I posted this question on Y! Answers a while ago and no one answered it :) I thought I'd try my luck here instead.

A scientist performs an experiment to test two hypothesis. If hypothesis A is correct, there is a 20% chance that the experiment succeeds. If hypothesis B is correct, there is a 100% chance that the experiment succeeds. The two hypothesis are mutually exclusive, and one of them is definitely correct. If the experiment does in fact succeed, what are the chances that hypothesis A is the correct one?

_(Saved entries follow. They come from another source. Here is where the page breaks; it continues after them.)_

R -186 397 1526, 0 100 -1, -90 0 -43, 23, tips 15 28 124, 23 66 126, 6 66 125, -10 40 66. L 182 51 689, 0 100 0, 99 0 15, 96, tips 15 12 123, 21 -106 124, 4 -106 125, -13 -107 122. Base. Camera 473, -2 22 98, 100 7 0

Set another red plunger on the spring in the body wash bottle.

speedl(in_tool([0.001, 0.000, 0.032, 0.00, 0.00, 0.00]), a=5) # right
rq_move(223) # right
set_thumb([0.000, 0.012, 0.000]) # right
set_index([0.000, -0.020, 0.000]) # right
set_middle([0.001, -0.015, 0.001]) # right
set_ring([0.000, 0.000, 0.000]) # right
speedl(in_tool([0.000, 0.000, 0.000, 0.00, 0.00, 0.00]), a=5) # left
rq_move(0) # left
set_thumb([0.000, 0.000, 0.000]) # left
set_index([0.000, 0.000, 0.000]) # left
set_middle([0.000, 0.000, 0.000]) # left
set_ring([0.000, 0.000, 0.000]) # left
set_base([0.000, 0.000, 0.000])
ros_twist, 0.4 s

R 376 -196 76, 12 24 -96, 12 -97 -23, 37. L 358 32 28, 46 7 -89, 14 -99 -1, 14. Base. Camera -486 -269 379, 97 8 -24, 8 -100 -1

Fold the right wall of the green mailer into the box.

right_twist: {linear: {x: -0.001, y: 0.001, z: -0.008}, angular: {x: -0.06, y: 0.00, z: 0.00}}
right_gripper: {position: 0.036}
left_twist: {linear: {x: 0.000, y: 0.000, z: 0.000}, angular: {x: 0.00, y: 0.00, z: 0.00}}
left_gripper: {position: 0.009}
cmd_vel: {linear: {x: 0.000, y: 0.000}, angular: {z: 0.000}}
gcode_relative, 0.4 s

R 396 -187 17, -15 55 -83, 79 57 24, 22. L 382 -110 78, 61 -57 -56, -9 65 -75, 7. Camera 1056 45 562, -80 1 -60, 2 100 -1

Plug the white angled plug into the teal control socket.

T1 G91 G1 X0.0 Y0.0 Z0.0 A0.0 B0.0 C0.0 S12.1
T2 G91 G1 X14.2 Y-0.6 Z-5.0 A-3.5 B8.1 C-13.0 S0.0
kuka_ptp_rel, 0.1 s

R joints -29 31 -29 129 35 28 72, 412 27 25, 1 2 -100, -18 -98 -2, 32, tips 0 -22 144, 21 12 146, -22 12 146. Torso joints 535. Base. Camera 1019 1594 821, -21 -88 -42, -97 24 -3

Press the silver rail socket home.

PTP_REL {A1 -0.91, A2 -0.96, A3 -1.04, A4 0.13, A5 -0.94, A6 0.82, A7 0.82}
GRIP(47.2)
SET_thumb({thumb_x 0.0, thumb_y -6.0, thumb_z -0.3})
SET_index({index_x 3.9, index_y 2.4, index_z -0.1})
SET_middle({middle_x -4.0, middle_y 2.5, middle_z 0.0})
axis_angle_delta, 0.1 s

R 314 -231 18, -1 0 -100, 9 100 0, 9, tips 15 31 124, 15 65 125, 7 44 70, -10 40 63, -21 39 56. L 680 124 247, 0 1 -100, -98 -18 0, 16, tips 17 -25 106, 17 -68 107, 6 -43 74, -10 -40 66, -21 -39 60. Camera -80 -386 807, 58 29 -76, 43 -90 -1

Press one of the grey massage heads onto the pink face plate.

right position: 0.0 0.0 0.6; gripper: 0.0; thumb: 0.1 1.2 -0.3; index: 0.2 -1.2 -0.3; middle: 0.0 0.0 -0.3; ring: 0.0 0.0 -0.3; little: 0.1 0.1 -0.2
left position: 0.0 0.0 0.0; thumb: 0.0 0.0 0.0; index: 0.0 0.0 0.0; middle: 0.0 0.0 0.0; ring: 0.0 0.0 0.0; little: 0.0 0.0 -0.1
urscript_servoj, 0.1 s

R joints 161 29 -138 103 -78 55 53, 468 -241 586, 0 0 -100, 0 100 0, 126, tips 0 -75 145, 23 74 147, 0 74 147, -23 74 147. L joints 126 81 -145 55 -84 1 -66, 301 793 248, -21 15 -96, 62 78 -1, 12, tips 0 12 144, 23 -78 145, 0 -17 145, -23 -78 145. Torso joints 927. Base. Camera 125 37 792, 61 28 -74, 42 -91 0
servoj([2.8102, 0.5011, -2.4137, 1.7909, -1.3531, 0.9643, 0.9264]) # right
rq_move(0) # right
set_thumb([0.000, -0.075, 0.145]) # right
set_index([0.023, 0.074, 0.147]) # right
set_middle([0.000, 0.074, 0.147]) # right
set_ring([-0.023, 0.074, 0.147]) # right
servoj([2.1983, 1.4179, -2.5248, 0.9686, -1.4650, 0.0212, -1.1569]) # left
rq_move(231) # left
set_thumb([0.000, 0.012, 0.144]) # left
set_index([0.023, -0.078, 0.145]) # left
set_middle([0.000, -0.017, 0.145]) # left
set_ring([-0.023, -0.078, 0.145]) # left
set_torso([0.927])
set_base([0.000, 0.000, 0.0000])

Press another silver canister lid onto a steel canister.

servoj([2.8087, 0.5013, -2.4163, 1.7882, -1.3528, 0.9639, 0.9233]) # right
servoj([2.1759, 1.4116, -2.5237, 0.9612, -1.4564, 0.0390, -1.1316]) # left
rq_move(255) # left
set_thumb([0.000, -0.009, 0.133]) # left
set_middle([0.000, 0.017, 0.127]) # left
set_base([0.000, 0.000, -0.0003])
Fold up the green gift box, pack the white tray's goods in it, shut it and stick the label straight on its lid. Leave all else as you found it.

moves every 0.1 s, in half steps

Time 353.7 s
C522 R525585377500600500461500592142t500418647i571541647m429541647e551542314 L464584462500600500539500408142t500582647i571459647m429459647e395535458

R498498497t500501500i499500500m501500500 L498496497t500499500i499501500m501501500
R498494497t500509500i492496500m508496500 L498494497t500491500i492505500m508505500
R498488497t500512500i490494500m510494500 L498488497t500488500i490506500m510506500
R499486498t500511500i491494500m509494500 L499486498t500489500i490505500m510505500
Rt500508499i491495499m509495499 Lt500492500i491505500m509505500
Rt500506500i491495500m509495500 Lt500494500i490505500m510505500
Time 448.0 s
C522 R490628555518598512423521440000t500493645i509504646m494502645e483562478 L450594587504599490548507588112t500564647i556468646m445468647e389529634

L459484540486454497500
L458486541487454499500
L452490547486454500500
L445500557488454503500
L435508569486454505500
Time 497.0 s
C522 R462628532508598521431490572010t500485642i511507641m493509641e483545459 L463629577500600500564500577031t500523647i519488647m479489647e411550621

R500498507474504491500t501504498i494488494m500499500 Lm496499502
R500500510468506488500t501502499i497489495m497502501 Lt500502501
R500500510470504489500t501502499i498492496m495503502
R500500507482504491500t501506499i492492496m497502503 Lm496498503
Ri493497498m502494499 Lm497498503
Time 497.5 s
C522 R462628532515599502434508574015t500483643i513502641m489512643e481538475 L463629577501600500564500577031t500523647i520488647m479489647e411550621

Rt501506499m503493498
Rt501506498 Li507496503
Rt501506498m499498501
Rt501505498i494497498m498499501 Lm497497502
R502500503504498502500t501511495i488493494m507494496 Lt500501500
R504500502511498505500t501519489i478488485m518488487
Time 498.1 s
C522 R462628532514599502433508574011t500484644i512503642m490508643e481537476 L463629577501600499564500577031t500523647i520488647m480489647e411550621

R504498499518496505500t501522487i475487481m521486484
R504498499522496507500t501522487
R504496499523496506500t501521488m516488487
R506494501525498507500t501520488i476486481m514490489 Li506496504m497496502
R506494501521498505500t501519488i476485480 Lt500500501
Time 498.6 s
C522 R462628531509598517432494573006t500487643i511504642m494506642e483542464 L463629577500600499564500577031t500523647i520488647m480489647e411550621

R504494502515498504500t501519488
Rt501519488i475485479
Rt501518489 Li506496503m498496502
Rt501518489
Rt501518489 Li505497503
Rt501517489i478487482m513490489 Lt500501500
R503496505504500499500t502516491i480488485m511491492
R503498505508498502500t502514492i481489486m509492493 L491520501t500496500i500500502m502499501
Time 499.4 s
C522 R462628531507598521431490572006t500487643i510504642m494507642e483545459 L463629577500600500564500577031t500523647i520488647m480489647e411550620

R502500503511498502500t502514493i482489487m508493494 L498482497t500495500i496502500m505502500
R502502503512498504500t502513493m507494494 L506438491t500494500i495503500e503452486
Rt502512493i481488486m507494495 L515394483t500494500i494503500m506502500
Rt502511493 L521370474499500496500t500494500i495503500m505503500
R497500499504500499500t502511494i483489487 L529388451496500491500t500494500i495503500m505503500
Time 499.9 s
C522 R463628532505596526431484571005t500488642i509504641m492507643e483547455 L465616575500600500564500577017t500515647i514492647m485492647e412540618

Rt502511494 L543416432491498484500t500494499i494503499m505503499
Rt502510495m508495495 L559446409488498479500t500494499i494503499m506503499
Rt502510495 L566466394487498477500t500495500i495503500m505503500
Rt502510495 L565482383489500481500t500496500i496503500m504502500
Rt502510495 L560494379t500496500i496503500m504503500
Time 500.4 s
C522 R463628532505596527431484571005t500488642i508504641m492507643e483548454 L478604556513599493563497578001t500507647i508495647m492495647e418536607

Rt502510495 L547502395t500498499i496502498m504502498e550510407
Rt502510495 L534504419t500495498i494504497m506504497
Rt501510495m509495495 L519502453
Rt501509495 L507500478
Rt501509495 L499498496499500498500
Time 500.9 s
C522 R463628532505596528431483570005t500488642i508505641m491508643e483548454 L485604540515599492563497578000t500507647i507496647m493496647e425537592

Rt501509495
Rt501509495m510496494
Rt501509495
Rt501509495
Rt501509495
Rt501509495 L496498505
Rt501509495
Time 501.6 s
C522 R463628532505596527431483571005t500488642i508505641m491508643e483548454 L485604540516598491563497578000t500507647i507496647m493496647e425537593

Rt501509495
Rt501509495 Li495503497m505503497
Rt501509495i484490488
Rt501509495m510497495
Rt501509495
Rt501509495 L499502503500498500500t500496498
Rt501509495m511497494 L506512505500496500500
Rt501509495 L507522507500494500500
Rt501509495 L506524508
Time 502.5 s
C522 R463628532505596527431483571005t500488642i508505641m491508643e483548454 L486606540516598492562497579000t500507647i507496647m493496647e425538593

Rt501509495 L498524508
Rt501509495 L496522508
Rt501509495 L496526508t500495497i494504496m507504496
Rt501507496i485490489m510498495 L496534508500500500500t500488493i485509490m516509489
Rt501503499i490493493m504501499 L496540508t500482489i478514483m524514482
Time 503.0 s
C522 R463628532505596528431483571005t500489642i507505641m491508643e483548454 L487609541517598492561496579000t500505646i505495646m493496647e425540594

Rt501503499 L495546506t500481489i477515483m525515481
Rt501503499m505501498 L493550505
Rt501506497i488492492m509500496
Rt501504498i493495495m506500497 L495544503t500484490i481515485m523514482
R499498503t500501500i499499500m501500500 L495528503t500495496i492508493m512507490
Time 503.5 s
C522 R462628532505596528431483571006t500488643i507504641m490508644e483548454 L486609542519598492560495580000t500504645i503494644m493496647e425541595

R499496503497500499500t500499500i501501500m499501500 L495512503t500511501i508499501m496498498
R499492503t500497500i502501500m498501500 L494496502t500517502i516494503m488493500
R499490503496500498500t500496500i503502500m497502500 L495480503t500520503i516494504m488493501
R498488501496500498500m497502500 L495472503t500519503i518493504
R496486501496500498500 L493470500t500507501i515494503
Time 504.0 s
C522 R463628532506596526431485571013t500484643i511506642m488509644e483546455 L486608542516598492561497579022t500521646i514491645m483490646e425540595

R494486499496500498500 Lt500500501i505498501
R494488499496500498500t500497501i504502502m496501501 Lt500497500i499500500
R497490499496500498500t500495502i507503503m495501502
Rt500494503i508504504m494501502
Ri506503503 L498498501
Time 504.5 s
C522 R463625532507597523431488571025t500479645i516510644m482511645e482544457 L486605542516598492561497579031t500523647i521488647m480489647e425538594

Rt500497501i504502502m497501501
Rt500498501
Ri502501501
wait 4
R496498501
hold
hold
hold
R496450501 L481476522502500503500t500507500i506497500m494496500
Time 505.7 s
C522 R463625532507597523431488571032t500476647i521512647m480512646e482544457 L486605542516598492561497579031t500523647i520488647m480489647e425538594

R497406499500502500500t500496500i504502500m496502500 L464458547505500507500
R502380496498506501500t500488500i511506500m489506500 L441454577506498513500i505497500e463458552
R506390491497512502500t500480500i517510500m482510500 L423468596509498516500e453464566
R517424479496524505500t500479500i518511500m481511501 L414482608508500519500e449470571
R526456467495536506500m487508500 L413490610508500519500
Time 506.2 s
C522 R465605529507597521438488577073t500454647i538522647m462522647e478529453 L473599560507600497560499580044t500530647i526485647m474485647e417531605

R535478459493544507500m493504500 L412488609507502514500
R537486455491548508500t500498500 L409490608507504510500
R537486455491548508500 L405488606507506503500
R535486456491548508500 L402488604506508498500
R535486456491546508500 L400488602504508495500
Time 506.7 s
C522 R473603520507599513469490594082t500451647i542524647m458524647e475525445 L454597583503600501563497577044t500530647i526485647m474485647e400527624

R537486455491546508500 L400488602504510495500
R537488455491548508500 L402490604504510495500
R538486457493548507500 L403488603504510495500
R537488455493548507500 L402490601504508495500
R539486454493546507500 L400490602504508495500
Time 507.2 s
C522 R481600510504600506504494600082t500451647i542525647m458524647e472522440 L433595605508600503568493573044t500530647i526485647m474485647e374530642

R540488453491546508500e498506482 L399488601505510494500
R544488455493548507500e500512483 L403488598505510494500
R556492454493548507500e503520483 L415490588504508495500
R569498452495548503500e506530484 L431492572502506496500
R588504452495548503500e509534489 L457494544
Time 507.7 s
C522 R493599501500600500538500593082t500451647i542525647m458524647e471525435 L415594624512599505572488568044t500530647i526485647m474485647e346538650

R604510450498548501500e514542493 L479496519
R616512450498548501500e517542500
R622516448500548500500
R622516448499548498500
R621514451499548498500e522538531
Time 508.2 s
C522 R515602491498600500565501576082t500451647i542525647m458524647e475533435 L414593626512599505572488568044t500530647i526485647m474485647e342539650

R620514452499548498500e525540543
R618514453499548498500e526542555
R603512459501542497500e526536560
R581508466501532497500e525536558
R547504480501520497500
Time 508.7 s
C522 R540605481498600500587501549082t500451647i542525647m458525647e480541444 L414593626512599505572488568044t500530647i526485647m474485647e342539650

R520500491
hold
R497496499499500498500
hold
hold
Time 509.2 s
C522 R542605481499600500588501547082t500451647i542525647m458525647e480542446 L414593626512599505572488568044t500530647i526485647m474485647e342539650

I don't know if I did this correctly, but I did

P(B)=P(A')
P(C|A)=.2
P(C|B)=1

P(A|C)=P(AnC)/P(C)
=P(C|A)*P(A)/P(C)

P(C)=P(C|A)*P(A)+P(C|B)*P(B)

P(A|C)=(P(C|A)*P(A))/(P(C|A)*P(A)+P(C|B)*P(B))
=.2P(A)/(1-.8P(A))

Here's where I get mixed up. I don't know whether or not to say that hypothesis A and B are initially equally likely, and set P(A)=P(B)=.5. If I do, then

P(A|C)=.2*.5/(1-.8*.5)
=1/6

But I don't know whether or not I can do that. It seems like a really arbitrary thing to do. Could somebody out there help me please? This is really bothering me. Thanks!

The question as it is phrased is non sensical

Pr( hypothesis A is correct given any condition ) =
1 if it is correct, 0 if it is not.

The true state of nature is not the outcome of an experiment. (frequentist opinion)

Statisticians usually talk about liklihood in this situationn.

one could take the view that hypothesis a is a parameter in a family and find the liklihood associated with it.

Let f1 = bernoulli(20%), f2 = bernoulli(1).

X is the outcome of your trial

X ~ bernoulli( F1(theta) + f2(1 - theta) ).

theta = 1 if hyp A correct.

and so forth.